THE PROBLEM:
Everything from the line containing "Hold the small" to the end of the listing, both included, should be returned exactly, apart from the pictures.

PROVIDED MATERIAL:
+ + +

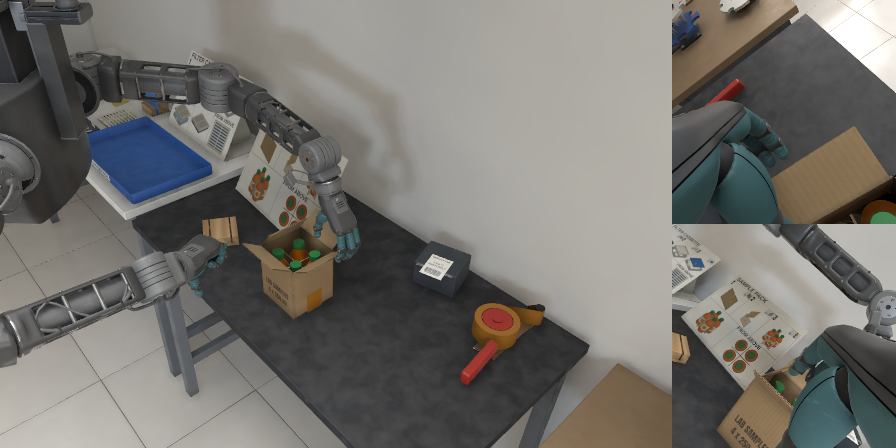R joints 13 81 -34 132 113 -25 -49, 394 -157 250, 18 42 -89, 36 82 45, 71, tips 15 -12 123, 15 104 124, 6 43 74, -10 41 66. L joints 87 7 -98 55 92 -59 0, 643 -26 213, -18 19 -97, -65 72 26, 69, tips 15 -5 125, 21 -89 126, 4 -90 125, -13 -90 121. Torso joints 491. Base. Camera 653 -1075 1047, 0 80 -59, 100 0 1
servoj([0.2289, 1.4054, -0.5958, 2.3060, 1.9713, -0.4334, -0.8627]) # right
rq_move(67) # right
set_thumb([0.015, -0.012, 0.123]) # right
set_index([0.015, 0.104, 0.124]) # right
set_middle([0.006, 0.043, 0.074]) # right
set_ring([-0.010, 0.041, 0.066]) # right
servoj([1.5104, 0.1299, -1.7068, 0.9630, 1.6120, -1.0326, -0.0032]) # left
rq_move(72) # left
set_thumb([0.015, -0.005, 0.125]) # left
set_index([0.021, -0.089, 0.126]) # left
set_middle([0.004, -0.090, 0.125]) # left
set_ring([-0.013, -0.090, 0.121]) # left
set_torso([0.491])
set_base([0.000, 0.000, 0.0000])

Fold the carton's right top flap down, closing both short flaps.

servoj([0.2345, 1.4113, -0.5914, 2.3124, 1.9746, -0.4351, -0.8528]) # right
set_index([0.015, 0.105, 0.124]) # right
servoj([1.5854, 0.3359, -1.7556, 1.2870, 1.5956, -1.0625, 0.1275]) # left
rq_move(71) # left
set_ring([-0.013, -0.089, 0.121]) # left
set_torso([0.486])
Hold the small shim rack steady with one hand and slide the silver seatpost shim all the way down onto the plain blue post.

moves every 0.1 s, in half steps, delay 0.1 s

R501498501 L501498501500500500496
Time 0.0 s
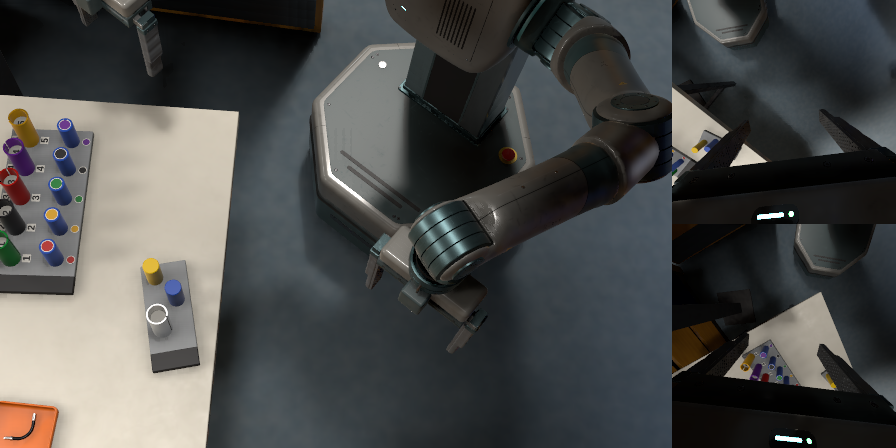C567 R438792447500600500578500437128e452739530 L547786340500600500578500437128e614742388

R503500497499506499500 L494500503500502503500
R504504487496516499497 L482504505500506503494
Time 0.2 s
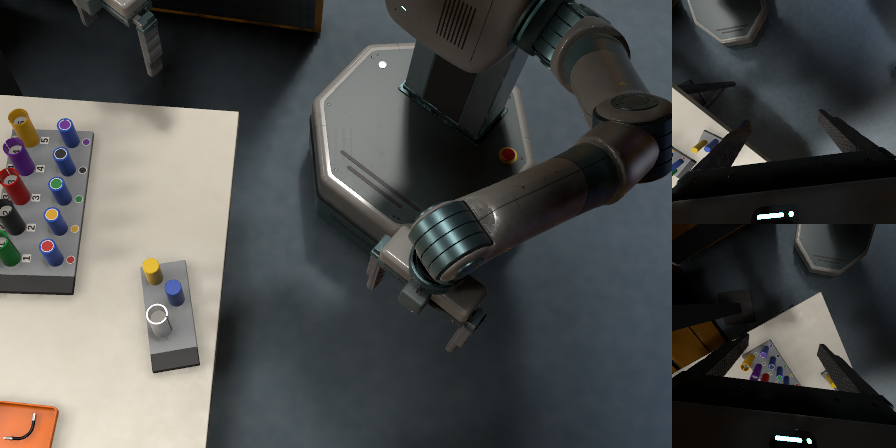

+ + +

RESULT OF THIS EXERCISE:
Hold the small shim rack steady with one hand and slide the silver seatpost shim all the way down onto the plain blue post.

moves every 0.1 s, in half steps, delay 0.1 s

R501498501 L501498501500500500496
Time 0.0 s
C567 R438792447500600500578500437128e452739530 L547786340500600500578500437128e614742388

R503500497499506499500 L494500503500502503500
R504504487496516499497 L482504505500506503494
Time 0.2 s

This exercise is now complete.